You find your mother sitting in your bed, “I got you new clothes.”
She drops the dresses on the bed before you even reach for them. She leaves the room with a grin on her face. You don’t want to question the nice gesture, but you still inspect the dresses. They are two sizes too small. You hear her chuckle from outside the door.
There’s a new determination in you. You sit at the desk and begin to write.
It is nearly midnight when a strange man drags you from your room to the living room. He throws you into the pile of trembling people in the corner of the room. There is an odd iron smell in the air. The room usually smells like your mother’s perfume-a sweet, yet terrifying scent. The incessant whimpers from the staff immediately make you realize that a tragedy has already occurred, however, you don’t check who or how many are already dead. Your housekeeper tries to put her arms around you, but you don’t let her. You try to keep your eyes on the ground, then again, hearing your mother’s pleas make you look up. The men pull your mother away from the small group. Their screams almost didn’t let you hear the man demanding the combination to the safe box. Your mother cries as one of the men try to shake the answer out your mother.
The leader of the intruders slaps her to the ground. Your mother continues to whimper; this makes the man clenched his fists and yells the same question.
You sit up at the same moment as some remaining members of the staff start to rock back and forth; one or two are wrapping their arms around them. Nevertheless, the commotion behind you doesn’t interrupt your focus at all.
The distant sound of your housekeeper’s voice begs you to avert your eyes. You shake your head. NO. Not looking is their thing. What they always do. They walk past the beating and look away. You are going to watch.
With eyes fixed on the scene, you savor each hit. If they continue with the treatment, soon her body will match yours; then, she won’t be able to correct people when they disgustingly comment how you two are practically twins.
Your dead father was wrong. These men aren’t brutes; instead, they are avenging angels. You move closer to his body, wanting to shake him to wake up. He needs to open his eyes and witness how that woman truly deserves to be treated. You give up in order to start counting each bruise. You want to make sure each of her matches one of yours.

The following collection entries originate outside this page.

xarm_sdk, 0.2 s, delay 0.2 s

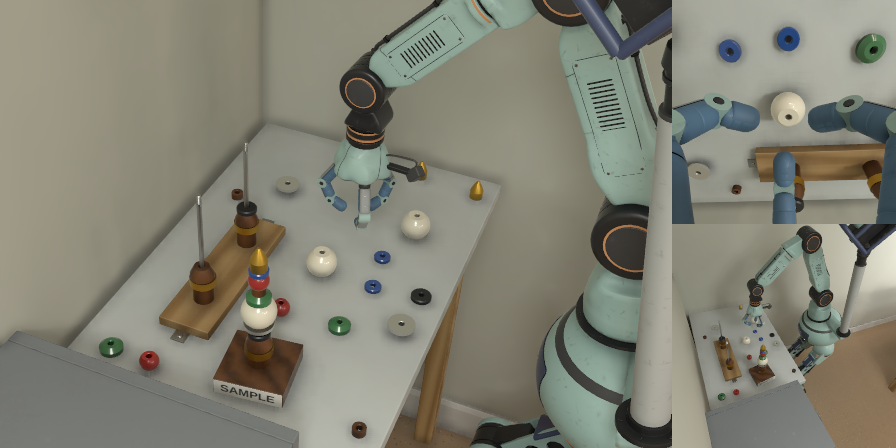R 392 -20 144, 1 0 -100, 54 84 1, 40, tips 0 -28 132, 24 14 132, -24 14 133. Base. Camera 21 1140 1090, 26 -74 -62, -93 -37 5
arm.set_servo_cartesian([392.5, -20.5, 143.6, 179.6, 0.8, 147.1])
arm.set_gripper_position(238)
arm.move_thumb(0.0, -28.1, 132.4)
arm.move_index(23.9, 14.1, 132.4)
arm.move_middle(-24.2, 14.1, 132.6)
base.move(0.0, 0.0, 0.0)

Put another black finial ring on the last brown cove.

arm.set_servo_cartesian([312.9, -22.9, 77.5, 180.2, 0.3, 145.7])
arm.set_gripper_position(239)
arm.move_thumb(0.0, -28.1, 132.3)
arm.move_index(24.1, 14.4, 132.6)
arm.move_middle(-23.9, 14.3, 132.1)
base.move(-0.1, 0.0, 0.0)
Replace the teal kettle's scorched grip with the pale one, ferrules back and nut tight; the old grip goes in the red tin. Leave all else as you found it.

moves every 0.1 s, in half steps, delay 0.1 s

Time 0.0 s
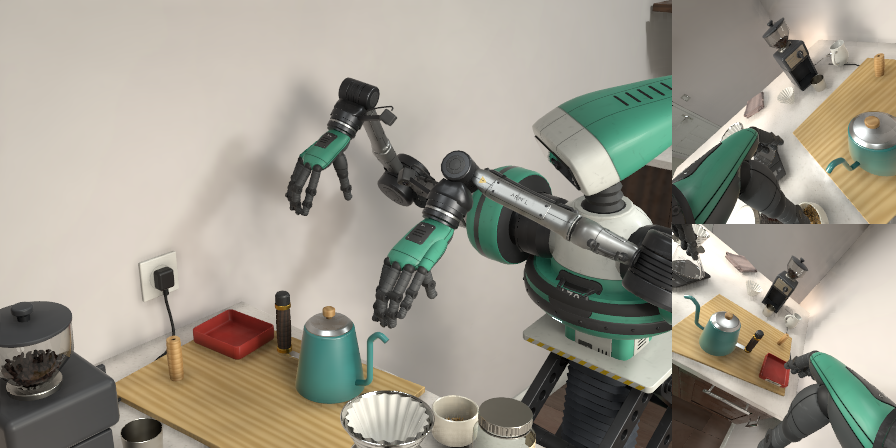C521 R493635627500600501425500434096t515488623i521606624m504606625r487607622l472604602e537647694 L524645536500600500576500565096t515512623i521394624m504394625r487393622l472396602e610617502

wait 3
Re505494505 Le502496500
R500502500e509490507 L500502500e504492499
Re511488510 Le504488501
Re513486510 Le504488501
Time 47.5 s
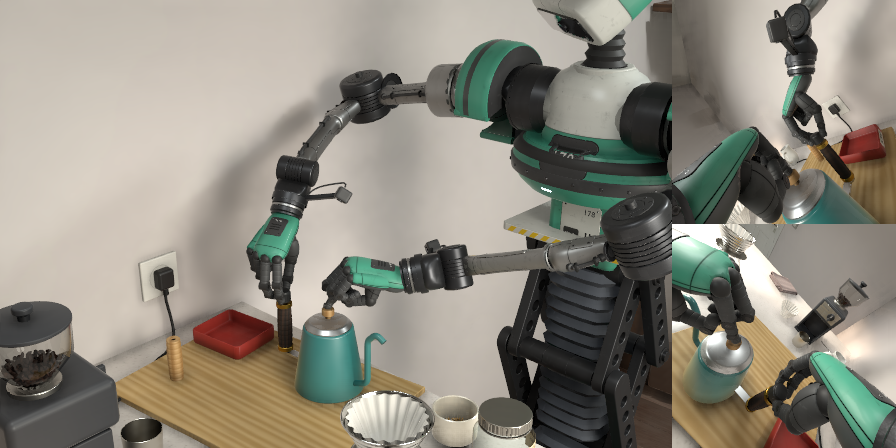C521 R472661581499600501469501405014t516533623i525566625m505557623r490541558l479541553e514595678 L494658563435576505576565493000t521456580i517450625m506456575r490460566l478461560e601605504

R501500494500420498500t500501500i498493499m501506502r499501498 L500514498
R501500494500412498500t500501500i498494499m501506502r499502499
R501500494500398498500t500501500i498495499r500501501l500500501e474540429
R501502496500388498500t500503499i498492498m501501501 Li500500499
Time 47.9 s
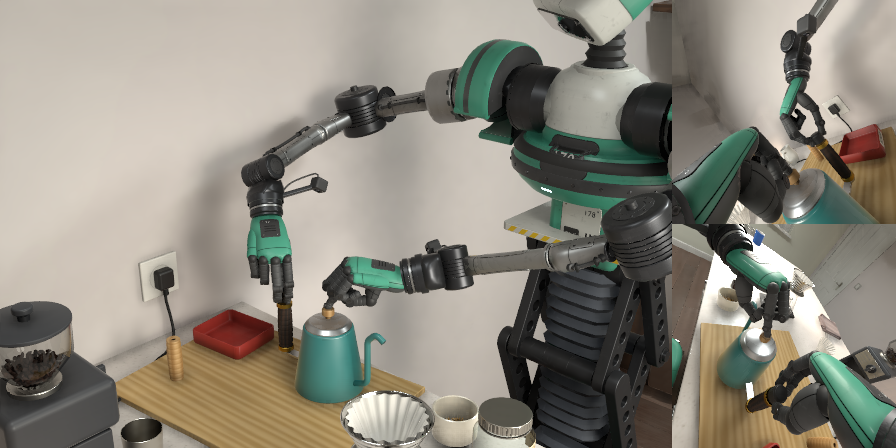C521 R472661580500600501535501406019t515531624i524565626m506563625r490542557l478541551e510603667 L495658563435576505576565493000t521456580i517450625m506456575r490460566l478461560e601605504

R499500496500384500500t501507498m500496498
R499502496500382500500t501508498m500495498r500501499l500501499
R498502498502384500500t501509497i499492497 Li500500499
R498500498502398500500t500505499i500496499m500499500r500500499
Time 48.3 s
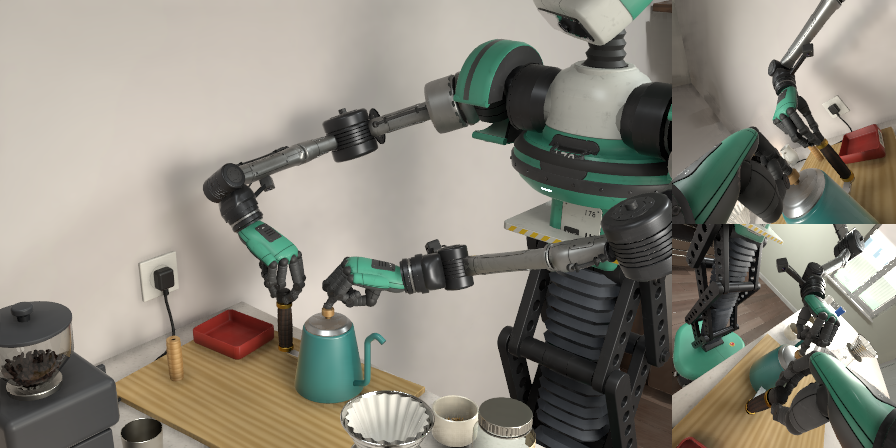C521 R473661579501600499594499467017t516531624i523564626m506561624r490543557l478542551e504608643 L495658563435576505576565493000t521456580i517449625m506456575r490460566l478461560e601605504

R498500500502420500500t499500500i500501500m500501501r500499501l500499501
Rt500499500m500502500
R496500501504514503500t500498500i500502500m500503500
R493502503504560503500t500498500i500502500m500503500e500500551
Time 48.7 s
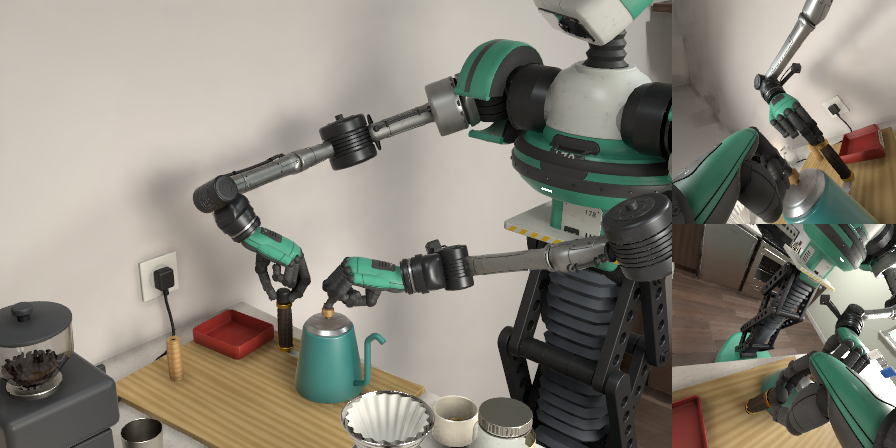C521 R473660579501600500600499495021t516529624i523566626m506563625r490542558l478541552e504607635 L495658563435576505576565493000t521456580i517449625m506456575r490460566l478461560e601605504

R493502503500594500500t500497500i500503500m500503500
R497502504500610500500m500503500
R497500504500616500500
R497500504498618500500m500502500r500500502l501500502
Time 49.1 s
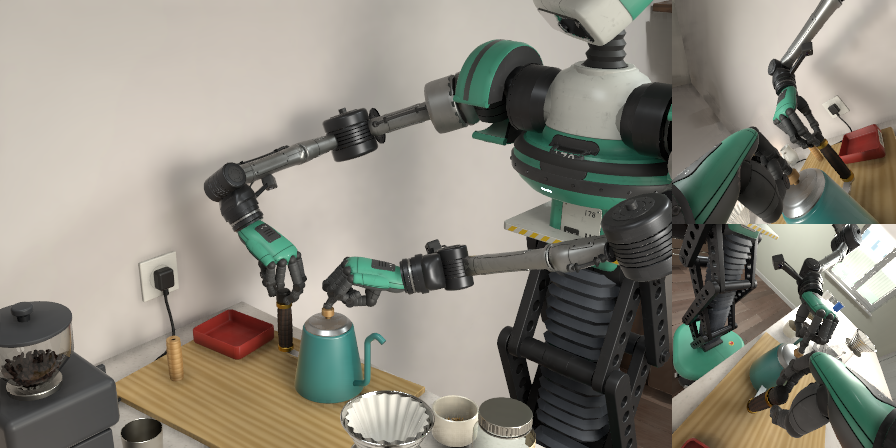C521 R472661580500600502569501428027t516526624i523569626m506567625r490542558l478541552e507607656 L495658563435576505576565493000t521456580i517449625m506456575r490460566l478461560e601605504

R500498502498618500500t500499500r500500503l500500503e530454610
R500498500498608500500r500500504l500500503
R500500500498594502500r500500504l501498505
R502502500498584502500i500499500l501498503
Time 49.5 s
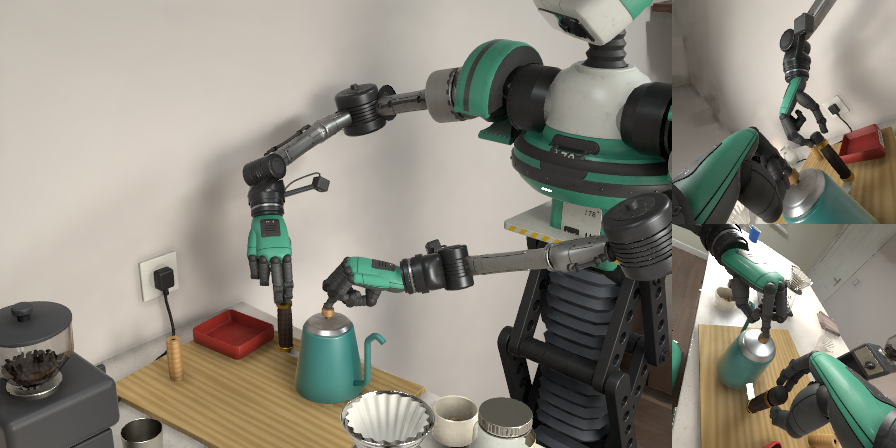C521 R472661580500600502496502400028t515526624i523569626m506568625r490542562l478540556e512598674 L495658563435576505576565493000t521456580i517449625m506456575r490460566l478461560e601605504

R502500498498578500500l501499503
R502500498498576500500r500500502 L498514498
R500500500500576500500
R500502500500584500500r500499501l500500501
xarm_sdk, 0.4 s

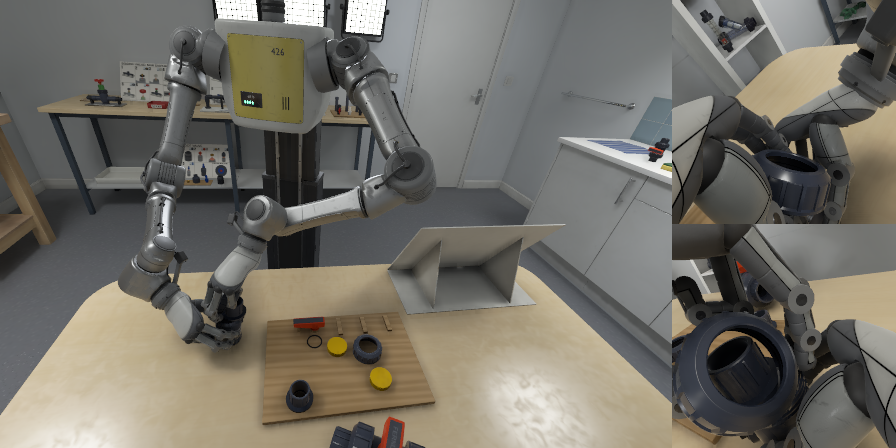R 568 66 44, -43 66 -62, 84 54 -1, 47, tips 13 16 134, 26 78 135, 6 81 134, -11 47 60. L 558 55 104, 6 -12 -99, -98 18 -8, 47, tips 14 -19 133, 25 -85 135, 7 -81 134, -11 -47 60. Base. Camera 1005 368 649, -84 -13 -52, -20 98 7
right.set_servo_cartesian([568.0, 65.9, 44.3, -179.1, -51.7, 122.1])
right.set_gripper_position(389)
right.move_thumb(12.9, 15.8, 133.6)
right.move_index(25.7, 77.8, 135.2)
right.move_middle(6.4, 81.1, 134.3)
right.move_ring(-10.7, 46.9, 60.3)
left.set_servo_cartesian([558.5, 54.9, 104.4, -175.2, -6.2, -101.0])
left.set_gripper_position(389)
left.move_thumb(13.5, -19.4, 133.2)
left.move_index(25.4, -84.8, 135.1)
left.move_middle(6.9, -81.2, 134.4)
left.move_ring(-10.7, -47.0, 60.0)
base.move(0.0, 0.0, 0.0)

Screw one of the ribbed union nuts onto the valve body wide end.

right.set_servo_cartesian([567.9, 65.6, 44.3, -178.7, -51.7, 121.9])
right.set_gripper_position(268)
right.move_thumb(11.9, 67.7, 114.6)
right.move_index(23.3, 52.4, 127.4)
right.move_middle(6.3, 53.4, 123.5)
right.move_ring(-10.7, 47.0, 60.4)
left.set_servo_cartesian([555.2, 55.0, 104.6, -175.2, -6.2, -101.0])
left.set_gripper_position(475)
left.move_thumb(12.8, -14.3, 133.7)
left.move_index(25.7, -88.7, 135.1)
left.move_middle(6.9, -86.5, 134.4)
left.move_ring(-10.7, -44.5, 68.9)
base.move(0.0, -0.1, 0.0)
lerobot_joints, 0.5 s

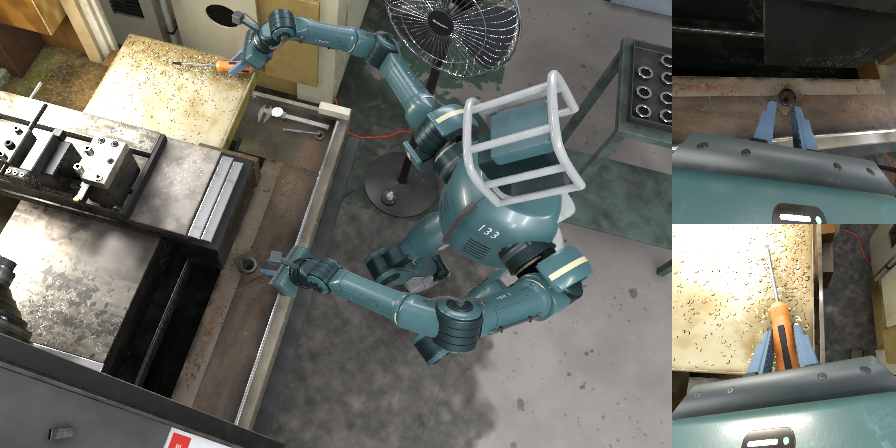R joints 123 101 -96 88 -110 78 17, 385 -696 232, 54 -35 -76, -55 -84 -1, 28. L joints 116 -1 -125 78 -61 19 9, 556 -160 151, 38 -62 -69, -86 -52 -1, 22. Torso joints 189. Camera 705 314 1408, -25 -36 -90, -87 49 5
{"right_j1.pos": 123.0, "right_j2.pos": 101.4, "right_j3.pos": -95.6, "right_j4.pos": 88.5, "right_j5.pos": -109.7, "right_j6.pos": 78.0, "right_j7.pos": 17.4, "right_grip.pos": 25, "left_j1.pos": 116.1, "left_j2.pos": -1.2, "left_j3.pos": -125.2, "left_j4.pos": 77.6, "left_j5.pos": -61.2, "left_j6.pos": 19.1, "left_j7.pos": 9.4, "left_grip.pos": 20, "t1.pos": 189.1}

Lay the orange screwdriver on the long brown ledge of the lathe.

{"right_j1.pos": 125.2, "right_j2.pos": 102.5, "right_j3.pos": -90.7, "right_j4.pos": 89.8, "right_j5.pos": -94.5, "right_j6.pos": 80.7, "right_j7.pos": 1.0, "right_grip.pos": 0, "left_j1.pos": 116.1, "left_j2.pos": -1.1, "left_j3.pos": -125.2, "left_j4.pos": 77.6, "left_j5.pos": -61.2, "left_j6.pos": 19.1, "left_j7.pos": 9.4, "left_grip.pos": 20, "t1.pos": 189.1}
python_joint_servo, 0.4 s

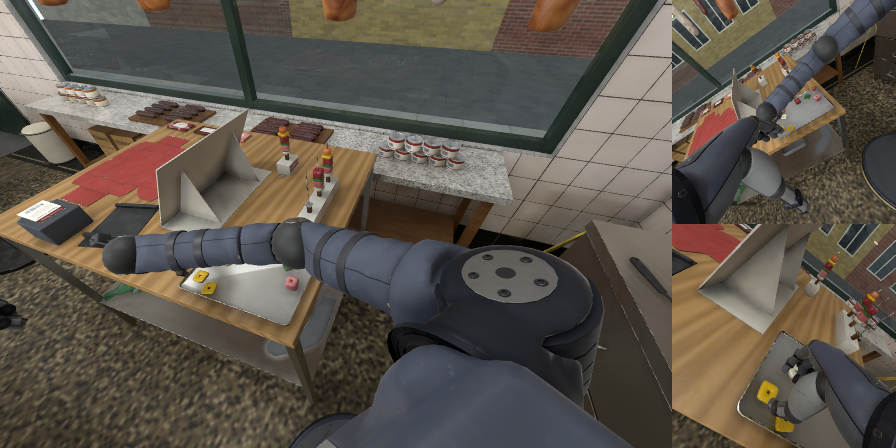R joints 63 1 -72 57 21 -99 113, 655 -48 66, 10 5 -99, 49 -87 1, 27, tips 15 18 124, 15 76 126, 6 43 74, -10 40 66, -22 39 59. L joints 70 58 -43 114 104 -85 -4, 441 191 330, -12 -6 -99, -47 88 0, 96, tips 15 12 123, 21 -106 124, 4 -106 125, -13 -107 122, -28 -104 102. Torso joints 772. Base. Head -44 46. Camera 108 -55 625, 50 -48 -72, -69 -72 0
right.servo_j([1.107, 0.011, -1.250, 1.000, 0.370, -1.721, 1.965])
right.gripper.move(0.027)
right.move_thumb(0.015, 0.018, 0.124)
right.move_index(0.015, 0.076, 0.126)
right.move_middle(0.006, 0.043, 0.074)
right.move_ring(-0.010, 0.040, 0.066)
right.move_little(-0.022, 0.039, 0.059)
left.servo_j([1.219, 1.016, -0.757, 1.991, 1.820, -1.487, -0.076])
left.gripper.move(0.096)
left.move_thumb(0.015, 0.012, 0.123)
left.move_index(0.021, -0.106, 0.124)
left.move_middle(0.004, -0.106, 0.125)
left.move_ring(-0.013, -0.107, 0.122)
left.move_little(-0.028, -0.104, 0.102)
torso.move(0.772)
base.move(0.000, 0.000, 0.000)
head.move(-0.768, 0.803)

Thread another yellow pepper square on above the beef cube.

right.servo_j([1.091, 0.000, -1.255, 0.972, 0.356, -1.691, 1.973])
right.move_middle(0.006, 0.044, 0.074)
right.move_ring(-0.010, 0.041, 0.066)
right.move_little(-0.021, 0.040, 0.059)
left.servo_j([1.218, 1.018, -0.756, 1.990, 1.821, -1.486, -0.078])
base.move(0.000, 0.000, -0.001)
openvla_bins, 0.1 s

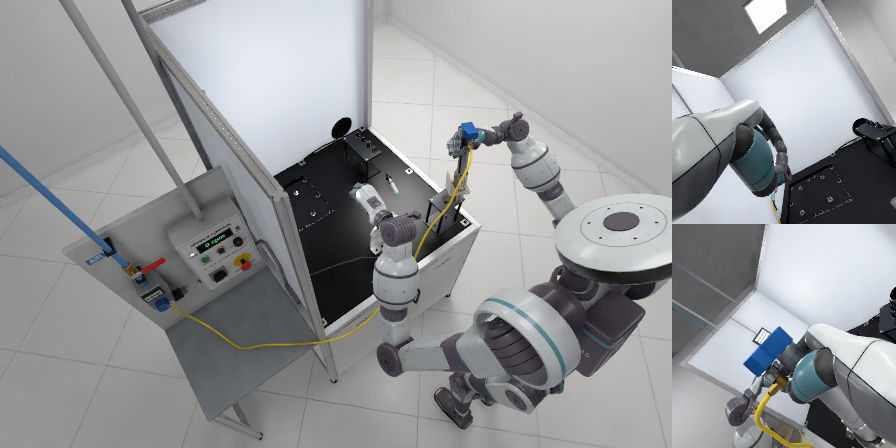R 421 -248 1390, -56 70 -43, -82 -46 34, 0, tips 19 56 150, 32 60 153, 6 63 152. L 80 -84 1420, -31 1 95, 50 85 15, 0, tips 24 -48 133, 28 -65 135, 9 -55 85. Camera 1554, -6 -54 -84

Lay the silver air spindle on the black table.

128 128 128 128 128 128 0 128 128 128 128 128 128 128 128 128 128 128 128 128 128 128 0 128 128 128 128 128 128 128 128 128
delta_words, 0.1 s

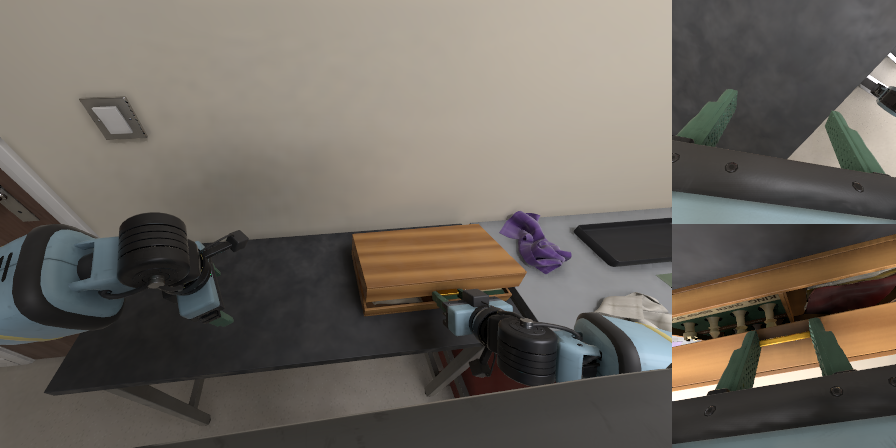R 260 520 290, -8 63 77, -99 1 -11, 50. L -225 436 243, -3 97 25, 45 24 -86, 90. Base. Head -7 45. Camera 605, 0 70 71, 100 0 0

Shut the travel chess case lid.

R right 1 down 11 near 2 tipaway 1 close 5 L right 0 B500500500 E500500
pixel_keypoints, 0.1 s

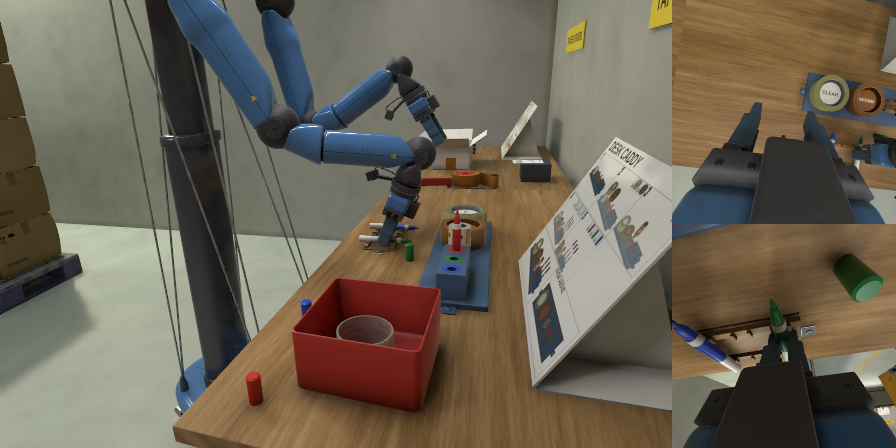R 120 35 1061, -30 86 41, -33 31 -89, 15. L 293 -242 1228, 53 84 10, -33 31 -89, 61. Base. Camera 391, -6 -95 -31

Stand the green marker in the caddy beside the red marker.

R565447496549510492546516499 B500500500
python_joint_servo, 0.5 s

The first avenging bruise forms at her neck. The man yanks your necklace off with the same force she took it from your own neck.
Licking your lips, you watch as her tears fall on the marble floor; the same floor that tasted your bitter tears when she gave away your puppy.
The first kick intends to avenge the time she hit you while calling you useless.
The second kick intends to avenge the numerous times she cruelly shouted that you were a demon sent to ruin her life.
The third kick intends to avenge all the times she manipulated you into believing that you weren’t worthy of being loved; how easily she convinced you that it was your own fault for being unlovable.
You gasped at the same time as she did. The man is now wrapping his hands around her throat. This one clearly is a punishment for the time you wrapped a pillow around your head in an attempt to suffocate yourself, trying desperately to drown her vile words.
Your mother stops digging her nails into the guy’s arms. She manages to grab the man’s pistol and without thinking, she throws the weapon into your direction. He was the only one armed because all of them run to grab the gun, but you beat them to it.
You pulled the trigger in the same rapid succession you clicked the pen you used to write your suicide letter-the letter you left unfinished because the man dragged you away from your desk.
The police arrive a few minutes after the neighbors make the call.
The intruders have left empty-handed.